Project

General

Profile

29 June 2015

Attending:

Paul, David, nue-workshop (Chris, Gavin, Tian, Kanika), Enrique, Susan, Nick, Dominick, Neha, Vito, Ryan, Bruno

Computing Issues (all)

FTS was in a strange state this morning, and was not picking up files. Bruno could not see the FTS monitor pages. He restarted it twice. After the second attempt, FTS seemed to be healthy again, but has developed a backlog. It was restarted twice. reco and pidpart were not being uploaded, now catching up.

Over the weekend, there were issues with users submitting jobs that accessed BlueArc and were monopolizing locks, making grid jobs inefficient, and also causing difficulties for other users who may need locks for BlueArc. There was some discussion of updating submit_nova_art.py to prevent this, but as it currently does not support input from BlueArc, such a modification is unlikely to help.

Enrique conveyed a request for us to run additional jobs at SMU. There was a question of whether this refers to the new mainframe cluster or the old cluster. Apparently Enrique was referring to the Mianframe cluster, but jobs there still crash. However, the old SMU cluster will be disappearing soon.

Also SMU has 90 TB of disk space, and are seeking to understand the best way for nova to make use of it. Enrique will contact Andrew and Pengfei for suggestions.

SW Tags (David/Jonathan)

David will produce backport revisions r15434 and r15436 (from Chris) to:

  • S15-05-04
  • S15-05-04a
  • S15-05-04b
  • S15-05-22
  • S15-05-22a

These revisions force RemoveBeamSpills to crash in case of a failed DB connection; and CAFMaker to crash, in case it sees an empty event. These will ensure that the reprocessing of the files with the bad metadata will fall prey to the same issue again.

David will also produce two new tags.
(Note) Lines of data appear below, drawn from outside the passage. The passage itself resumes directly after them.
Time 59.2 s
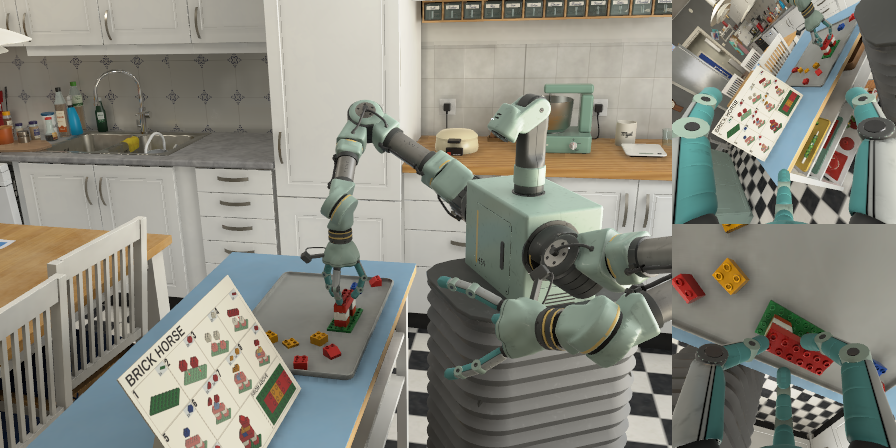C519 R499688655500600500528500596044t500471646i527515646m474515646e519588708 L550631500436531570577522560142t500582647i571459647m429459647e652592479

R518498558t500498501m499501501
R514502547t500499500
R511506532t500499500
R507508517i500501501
One tomorrow, using art v1.14.02 and nutools 1.12.00; and a second tag tomorrow or wed with art 1.14.03 and nutools v1.13.

Simulation (Ruth/Paul)

The ND Birks Mod C generation is complete, and Birks mod B is nearly complete. The ND low intensity samples have just finished and Paul is waiting for files to show up in SAM. The ND high intensity samples are running now.

FD Top Up MC jobs were launched this evening.
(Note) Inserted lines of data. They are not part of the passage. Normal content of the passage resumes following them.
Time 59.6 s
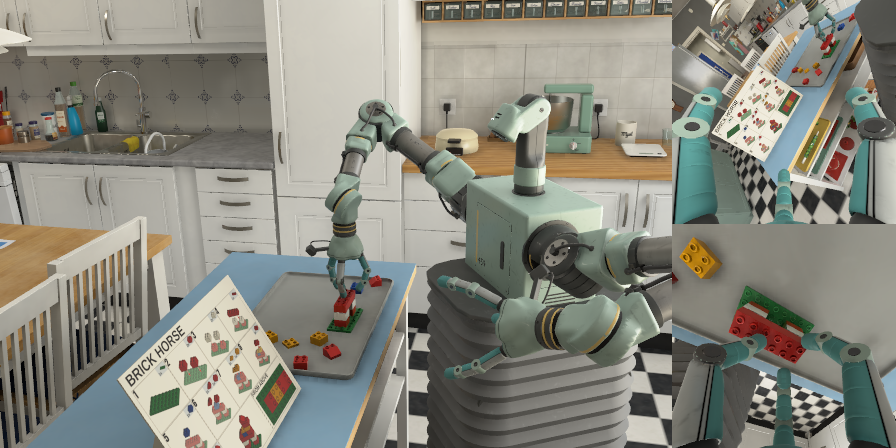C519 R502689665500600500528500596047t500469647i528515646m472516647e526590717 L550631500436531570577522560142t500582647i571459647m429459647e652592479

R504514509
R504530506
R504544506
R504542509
Reco/PIDPart (Bruno for Joseph/Satish)

The FD data top up jobs are running well. There have been some errors, but because FTS is backlogged it will be roughly a day before Bruno can attempt to drain the datasets. About 400 files remain to be processed.
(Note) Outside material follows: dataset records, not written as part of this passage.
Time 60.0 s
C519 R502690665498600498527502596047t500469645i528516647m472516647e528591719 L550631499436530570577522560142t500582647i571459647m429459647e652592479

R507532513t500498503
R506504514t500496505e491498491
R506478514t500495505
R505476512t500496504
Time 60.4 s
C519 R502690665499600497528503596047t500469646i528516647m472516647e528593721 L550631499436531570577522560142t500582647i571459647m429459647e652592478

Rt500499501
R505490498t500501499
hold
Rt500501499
Satish has been keeping up with the generation of ND Birks samples. About 100 files remain to be processed for Birks C and 1k files for Birks B. Enrique will be taking over managing the final runthroughs for Birks samples. Satish has not yet launched the alternate intensity jobs.

LEM (Chris)

The calibration shifted files are ~90% done. FD Birks B is done. Next up is FD BirksC then MRBrem. Chris will start on FD top up when ready.

There is one ND Stagger file with the wrong location that Chris will sweep up at Bruno's request.

Mix/CAF (Bruno/Gavin)

Data

  • ND data is done.
  • FD top-up waiting for inputs but can start running now
  • FD Cosmics waiting for backport, can wait till tomorrow

Monte Carlo

  • 100% of the FD BirksModB is done; Waiting for birks Mod C inputs
  • The ND calib jobs are keeping up w/ LEM; 50%-65% done in each of 4 sets is done
  • All the other samples are waitng for the go-ahead from Chris

Raw2Root Keepup (Paola)

This is running smoothly. There were some issues with dCache failing. Four jobs were affected and resubmitted and went fine.

Calibration Keepup (Paola)

Paola has switched to a new release for this. Calibration has many duplicated files due to overlapping run ranges with different raw2root releases. Calibration has been turned off until we sort through that. This should be acceptable, as the raw2root process is very stable with no differences between the different releases

Reco Keepup (Vito)

Last week, this was stopped because of the bad-diblock mask. We will shortly be updating to a new tag and resuming. Bruno has requested a 1-2 week overlap with the old samples to ensure the stability of results.